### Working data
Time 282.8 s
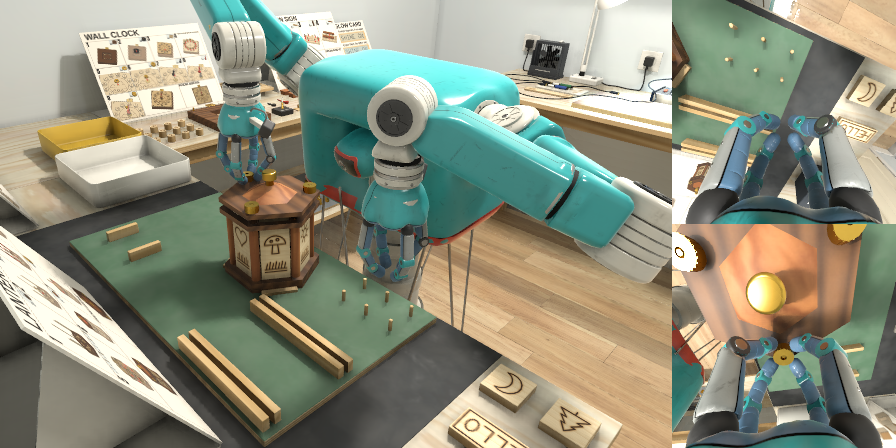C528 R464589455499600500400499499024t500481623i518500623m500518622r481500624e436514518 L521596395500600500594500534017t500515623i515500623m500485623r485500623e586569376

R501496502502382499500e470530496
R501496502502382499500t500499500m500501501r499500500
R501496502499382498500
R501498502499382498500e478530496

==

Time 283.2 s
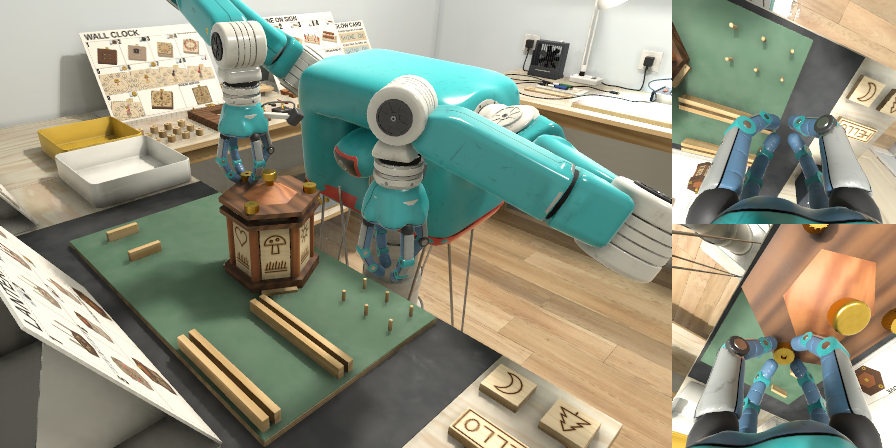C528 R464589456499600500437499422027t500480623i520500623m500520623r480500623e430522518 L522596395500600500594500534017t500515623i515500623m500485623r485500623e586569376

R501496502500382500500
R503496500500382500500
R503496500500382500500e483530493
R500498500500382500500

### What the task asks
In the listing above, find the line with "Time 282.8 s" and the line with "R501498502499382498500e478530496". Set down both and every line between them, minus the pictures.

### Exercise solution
Time 282.8 s
C528 R464589455499600500400499499024t500481623i518500623m500518622r481500624e436514518 L521596395500600500594500534017t500515623i515500623m500485623r485500623e586569376

R501496502502382499500e470530496
R501496502502382499500t500499500m500501501r499500500
R501496502499382498500
R501498502499382498500e478530496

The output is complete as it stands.